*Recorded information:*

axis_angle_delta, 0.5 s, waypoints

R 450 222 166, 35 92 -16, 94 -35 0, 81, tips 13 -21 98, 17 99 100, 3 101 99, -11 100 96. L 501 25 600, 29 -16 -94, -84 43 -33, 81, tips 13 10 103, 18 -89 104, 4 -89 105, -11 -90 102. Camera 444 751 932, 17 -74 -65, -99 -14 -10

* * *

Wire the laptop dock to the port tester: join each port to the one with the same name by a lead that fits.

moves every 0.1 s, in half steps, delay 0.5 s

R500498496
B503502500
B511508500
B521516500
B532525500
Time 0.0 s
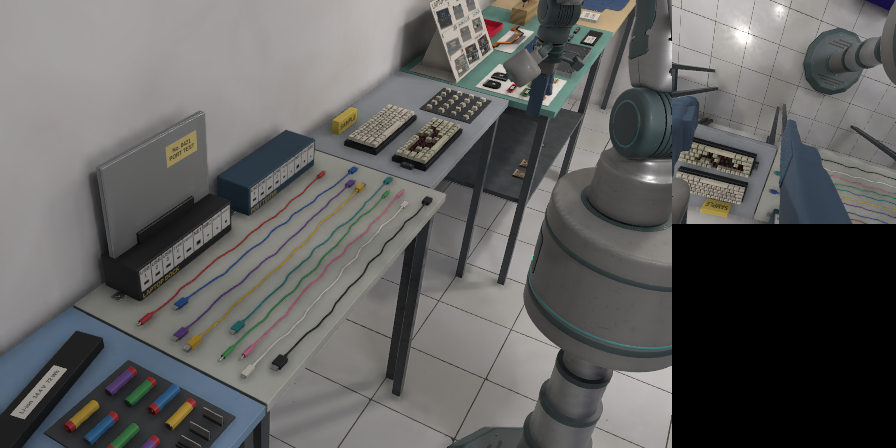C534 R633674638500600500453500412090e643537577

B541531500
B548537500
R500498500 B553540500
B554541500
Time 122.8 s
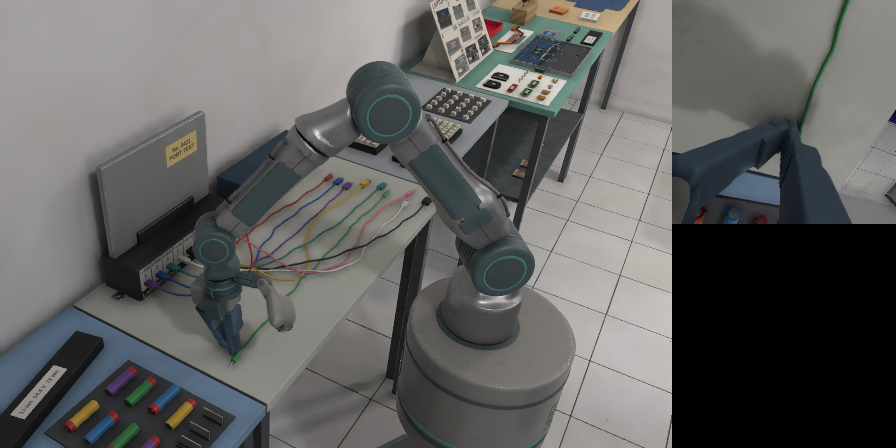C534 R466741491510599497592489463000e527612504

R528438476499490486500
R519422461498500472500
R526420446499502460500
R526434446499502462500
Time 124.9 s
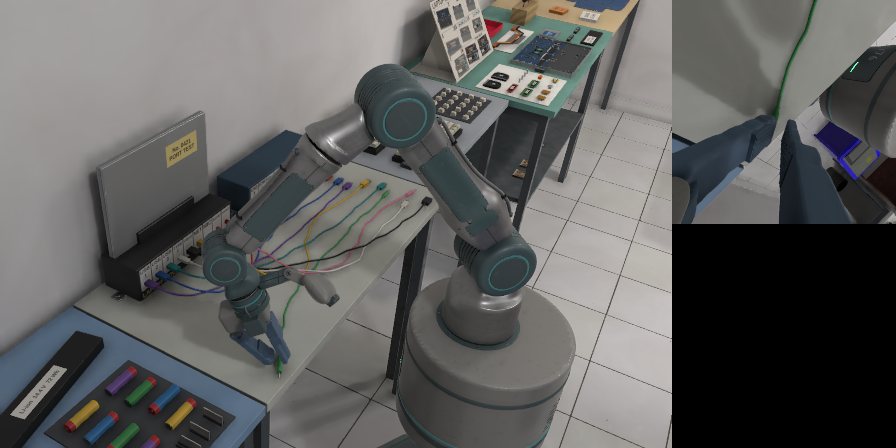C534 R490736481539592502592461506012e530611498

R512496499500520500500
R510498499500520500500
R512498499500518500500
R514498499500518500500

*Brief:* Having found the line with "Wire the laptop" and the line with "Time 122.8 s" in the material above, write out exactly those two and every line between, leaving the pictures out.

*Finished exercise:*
Wire the laptop dock to the port tester: join each port to the one with the same name by a lead that fits.

moves every 0.1 s, in half steps, delay 0.5 s

R500498496
B503502500
B511508500
B521516500
B532525500
Time 0.0 s
C534 R633674638500600500453500412090e643537577

B541531500
B548537500
R500498500 B553540500
B554541500
Time 122.8 s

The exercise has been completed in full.